As a high school dropout, I have always lived with a sense that my place in society was forever going to be linked to a job that I had zero interest in but was successful (and grateful) enough to make a living from. While giving forty of my hours weekly to the benefit of others, at night, I wrote screenplays, poetry, and other pieces of fiction where a singular theme that stood out was the outcast versus the authority, central to every inner voice and character. It was the same thing taught to me from growing up in poverty and being subjected to a Christian curriculum: “The world is an evil place that you will never change.”
Even without the evangelic doom, I was a part of a generation, through toys and an active imagination, who thought that the only future which held any stature or meaning could only come from enlisting in the military. In photographs of my childhood birthdays, I am in my camouflage pants opening gifts that always included an action figure with a gun. As my parent’s generation looked to John Wayne, mine did to Rambo. Not Sly, but the actual (mass-murdering) character. We saw in him the same battle-hardened fervor we pretended to have as we marched through the woods, sticks in hands, playing out our own make-believe Vietnam War.
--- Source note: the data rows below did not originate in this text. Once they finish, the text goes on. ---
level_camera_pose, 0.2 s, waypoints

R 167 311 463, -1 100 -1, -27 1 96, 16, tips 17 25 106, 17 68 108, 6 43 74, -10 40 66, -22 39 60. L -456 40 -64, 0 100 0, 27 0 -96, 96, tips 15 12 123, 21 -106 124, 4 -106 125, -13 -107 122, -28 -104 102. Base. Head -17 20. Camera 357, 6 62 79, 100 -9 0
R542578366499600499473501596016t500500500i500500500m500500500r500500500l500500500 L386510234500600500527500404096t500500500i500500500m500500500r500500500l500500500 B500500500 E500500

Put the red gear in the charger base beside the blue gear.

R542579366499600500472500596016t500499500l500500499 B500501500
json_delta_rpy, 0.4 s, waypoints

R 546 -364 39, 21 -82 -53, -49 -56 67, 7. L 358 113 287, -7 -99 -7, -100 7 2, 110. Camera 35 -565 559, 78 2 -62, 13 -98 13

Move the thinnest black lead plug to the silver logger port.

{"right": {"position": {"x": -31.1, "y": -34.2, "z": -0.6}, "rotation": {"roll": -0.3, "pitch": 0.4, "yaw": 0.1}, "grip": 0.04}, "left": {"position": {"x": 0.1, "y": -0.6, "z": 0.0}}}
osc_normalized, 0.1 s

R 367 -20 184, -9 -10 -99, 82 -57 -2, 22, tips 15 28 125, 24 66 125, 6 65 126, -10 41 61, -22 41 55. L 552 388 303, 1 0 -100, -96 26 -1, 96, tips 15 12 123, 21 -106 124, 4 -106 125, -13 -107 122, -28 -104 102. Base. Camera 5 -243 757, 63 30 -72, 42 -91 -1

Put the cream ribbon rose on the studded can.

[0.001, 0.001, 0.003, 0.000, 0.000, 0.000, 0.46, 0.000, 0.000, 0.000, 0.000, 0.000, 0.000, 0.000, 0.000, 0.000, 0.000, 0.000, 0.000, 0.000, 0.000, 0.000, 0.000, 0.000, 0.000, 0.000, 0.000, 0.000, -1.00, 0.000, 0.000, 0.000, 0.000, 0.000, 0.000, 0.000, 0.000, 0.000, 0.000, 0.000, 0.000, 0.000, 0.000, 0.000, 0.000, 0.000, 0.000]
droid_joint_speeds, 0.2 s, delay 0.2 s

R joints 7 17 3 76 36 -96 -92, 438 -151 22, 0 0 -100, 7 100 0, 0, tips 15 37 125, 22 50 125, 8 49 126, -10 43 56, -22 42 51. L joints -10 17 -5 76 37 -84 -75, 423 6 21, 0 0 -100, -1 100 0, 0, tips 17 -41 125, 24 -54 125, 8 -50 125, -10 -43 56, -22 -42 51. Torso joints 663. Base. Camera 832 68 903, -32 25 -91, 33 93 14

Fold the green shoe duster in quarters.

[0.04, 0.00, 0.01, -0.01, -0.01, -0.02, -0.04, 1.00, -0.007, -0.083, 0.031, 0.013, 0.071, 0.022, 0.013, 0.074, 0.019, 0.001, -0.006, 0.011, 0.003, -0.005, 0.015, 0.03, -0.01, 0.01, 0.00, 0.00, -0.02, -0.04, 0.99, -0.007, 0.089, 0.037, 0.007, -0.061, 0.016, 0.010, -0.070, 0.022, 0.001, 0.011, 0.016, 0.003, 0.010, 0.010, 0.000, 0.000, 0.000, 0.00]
Once I grew older (and out of the camouflage pants), I began to shed my nationalistic views. In their place came the other extreme, that not only was the government wrong, but they were evil. Whole institutions became a cabal of wealthy villains who spent their days controlling media and their nights worshiping Satan. It fermented in my mind a healthy distrust of the wealthy and even stronger distrust in the law enforcement and intelligence gathering institutions enshrined with the responsibility of keeping our country safe. Every small mistake became some secret tidbit, where in the early days of the internet, could spread like wildfire through chat channels and newsgroups.
Much like these days, what used to be looked at as a counterculture turned out to be just another group of opportunists who framed the world in any way that sold their products. The “Truth” turned into anything ricocheted loudly enough in the echo chamber we occupy. Dark veils covering a marred history were explained as country’s cover-up. Everything was so sinister that there couldn’t be room for incompetence or compromises. Through all this, the same thing stood out: If I were to participate, I was complicit in the country’s sins.
I could’ve ignored it all. I could’ve headed out on my own, put myself through school, found better friends. I could have, but at the time, this was so much a part of my identity, doing better with my life would mean abandoning the impoverished traits that made me who I was.
The only thing my fatalistic indulgence accomplished was to keep me out of the debate. It was only for sidelining me from entering conversations about topics that I’ve tried hard to learn about on my own.
If ever a word appeared frequently on any official form bearing my name, it would be “truant.” I have, for far too long, looked at this country as a place I didn’t deserve to be active part of. For too many years, I have sat on the sidelines brooding over the decisions of morons from both sides of the political spectrum, knowing full well that I could never be a member of either. All those delusions have lifted. I am American. I am glad to have been born in the wealthiest country in human history. I am now sure, with this birthright, comes the responsibility of keeping myself informed about not just the global ramifications of my country’s geopolitical standings, but also of my stance for the life, liberty, and pursuit of happiness of every person in this country.